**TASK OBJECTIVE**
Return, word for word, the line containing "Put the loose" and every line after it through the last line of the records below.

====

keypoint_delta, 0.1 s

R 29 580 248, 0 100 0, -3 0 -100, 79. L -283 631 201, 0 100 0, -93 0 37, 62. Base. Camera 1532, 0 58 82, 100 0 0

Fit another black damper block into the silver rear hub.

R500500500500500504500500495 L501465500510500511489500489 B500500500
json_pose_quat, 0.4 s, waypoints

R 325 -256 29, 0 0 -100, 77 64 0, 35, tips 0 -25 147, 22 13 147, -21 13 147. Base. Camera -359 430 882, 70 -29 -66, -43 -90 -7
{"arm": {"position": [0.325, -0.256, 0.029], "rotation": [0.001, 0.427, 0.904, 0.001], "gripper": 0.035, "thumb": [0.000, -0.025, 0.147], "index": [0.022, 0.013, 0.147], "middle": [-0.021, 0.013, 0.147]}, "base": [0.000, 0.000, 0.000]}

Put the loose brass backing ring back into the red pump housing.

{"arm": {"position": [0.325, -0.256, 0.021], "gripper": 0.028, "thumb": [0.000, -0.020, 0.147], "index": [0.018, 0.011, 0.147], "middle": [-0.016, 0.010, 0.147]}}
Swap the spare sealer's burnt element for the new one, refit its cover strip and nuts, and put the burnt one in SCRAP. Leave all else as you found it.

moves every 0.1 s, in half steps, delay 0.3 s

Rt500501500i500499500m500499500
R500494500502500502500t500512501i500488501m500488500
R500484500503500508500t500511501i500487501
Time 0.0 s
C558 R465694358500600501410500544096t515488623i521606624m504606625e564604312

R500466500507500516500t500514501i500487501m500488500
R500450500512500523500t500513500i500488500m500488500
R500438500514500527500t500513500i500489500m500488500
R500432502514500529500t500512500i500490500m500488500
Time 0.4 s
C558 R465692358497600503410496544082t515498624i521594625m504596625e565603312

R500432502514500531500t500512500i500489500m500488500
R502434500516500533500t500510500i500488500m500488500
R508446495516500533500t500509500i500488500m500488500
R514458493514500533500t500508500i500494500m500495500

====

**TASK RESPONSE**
Put the loose brass backing ring back into the red pump housing.

{"arm": {"position": [0.325, -0.256, 0.021], "gripper": 0.028, "thumb": [0.000, -0.020, 0.147], "index": [0.018, 0.011, 0.147], "middle": [-0.016, 0.010, 0.147]}}
Swap the spare sealer's burnt element for the new one, refit its cover strip and nuts, and put the burnt one in SCRAP. Leave all else as you found it.

moves every 0.1 s, in half steps, delay 0.3 s

Rt500501500i500499500m500499500
R500494500502500502500t500512501i500488501m500488500
R500484500503500508500t500511501i500487501
Time 0.0 s
C558 R465694358500600501410500544096t515488623i521606624m504606625e564604312

R500466500507500516500t500514501i500487501m500488500
R500450500512500523500t500513500i500488500m500488500
R500438500514500527500t500513500i500489500m500488500
R500432502514500529500t500512500i500490500m500488500
Time 0.4 s
C558 R465692358497600503410496544082t515498624i521594625m504596625e565603312

R500432502514500531500t500512500i500489500m500488500
R502434500516500533500t500510500i500488500m500488500
R508446495516500533500t500509500i500488500m500488500
R514458493514500533500t500508500i500494500m500495500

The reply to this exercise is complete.